Season 2, Ep 8 - Cheese
• Cheese has a very high saturated fat content and kiwis eat too much saturated fat. Current consumption is something around 13% of our calorie intake as saturated fat, the WHO recommends that less than 10% of our calories should come from saturated fat.
• Cheese is low in lactose; most lactose intolerant people can eat cheese without any problems. Everyone can digest lactose as a child (breast milk) but 75% of adults worldwide lose the ability. This is not really surprising when we consider that humans are the only mammals to continue to drink milk after weaning.
• Development of the ability to digest lactose as adults is one of the strongest selective pressures in human evolution. You were 10-15% more likely to survive and breed if you could digest lactose as an adult. 10,000 years ago all humans were lactose intolerant. Today 91% of Northern Europeans adults can digest it. Most Africans are intolerant, except a few tribes that herd cattle.

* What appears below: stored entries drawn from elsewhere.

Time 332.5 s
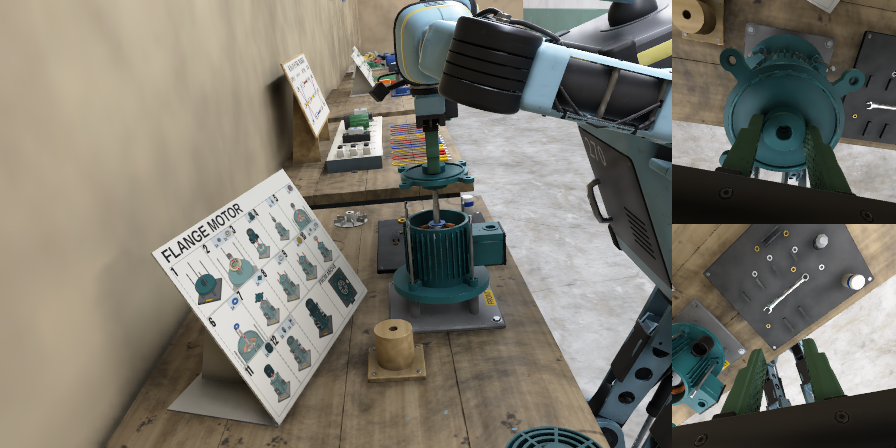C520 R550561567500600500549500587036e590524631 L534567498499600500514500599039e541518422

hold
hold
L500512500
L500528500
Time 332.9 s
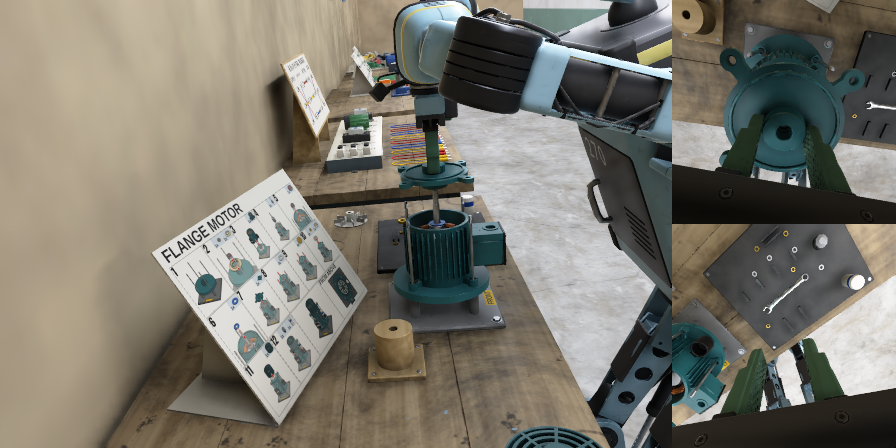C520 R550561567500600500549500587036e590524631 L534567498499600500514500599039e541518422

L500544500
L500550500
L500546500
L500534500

• Processed cheese is made by heating natural cheese to about 80 degrees with emulsifying salts, creating a stable cheese with a longer shelf-life. It was invented by James L Kraft in 1917 to provide long life cheese to soldiers in WW1.

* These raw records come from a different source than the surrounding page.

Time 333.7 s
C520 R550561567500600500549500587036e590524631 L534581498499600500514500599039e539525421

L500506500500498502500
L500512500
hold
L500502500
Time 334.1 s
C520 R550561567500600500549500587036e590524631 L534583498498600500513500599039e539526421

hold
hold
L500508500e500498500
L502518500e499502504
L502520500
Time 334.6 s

• Grated cheese is not good value for money: it can cost $4.50 more per kilo than buying a value block and grating your own.
• Processed cheese has a lower protein content than normal cheese. So processed cheese slices work out at $8.42 per 100g of protein. A 1kg block of Colby works out at $5.41 per 100g of protein.
• Cheese (and dairy in general) helps prevent against tooth decay. Studies show that kids from families with low dairy consumption have more cavities
• There’s no convincing evidence that cheese promotes sleep...or that it causes nightmares. A British cheeseboard study suggests that tryptophan in cheese might promote sleep, but tryptophan only promotes sleep in very low protein meals – less than 5%. Cheese is around 20% protein.
• B.Linens is the bacterium that makes stinky cheese stinky. It likes salty places like its cousins which are found on the seashore and human skin. Stinky cheese smells so much like odorous people because both types break down proteins into fishy, sweaty, and garlicky odours.
• Camembert was described by a French Poet as “the feet of god”
• Many people have an aversion to cheese, and for a good reason. Cheese is really the product of controlled spoilage of milk. Many of its smells and flavours are the same as those of food that’s gone off.
• Rennet contains enzymes that curdle milk. It’s an extract from the lining of the fourth stomach of a milk fed calf.
• Like a fine red wine, cheese should be served at room temperatures. This allows the fats to soften and the aromas to be released.